Aquelas palavras tocaram Jeny profundamente. Pela primeira vez em meses, ela sentiu que podia respirar novamente, que podia se permitir ser feliz sem culpa.
Depois de alguns anos juntos, Thomas pediu Jeny em casamento. O casamento foi simples, mas cheio de significado. Felm e Arthur estavam presentes, e ambos se emocionaram ao ver Jeny sorrindo genuinamente novamente. No altar, Jeny segurou um pequeno buquê de flores amarelas, em homenagem a Cecy, como se ela também estivesse ali.
Pouco tempo depois, Jeny e Thomas tiveram dois filhos: gêmeos. Quando segurou os bebês pela primeira vez, Jeny soube exatamente como os chamaria.

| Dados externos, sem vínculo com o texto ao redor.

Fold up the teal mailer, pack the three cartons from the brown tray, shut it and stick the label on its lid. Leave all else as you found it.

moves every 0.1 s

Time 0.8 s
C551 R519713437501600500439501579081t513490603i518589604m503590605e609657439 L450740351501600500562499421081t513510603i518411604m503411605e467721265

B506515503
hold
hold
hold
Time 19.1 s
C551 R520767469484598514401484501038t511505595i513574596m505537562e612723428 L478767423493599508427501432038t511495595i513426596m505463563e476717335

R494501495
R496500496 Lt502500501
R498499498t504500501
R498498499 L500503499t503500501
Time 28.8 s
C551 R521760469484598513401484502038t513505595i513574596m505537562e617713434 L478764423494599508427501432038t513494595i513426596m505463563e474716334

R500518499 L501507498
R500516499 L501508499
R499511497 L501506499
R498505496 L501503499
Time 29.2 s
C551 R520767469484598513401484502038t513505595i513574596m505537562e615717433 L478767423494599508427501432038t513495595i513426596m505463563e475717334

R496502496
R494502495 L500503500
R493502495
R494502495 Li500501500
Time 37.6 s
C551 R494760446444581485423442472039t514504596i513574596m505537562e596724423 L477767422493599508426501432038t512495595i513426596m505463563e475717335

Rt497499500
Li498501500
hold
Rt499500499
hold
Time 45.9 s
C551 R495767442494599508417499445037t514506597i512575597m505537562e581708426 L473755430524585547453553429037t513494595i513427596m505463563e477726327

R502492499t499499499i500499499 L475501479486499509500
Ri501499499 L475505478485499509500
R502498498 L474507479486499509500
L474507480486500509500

– Miguel – disse ela, olhando para o menino, com os olhos marejados. – E Cecy – completou, acariciando a pequena menina.
Os nomes foram uma homenagem aos dois que marcaram profundamente sua vida. Para Jeny, era como se ela estivesse dando continuidade ao legado de amor e esperança que Cecy e Miguel representavam.
Com o passar dos anos, Jeny encontrou um equilíbrio entre a saudade de Cecy e a nova vida que construíra. Ela contava histórias sobre Cecy para seus filhos, mostrando fotos e falando sobre a força e a alegria da amiga.
– Cecy foi a pessoa mais especial que já conheci – dizia ela para os gêmeos. – E, por causa dela, aprendi que o amor pode nos curar, mesmo nos momentos mais difíceis.
Arthur, agora envelhecendo, visitava Jeny regularmente, trazendo sempre flores amarelas para o pequeno jardim que ela mantinha em homenagem a Cecy. Felm, que ainda morava no interior, visitava de tempos em tempos, e os três amigos sempre reservavam um momento para lembrar de Cecy, rindo e chorando juntos.
Embora a ausência de Cecy ainda fosse sentida, Jeny finalmente encontrou paz. E, ao olhar para seus filhos brincando no quintal, sabia que, de alguma forma, Cecy sempre estaria com ela, nos sorrisos, nas lembranças e na luz que nunca desapareceria.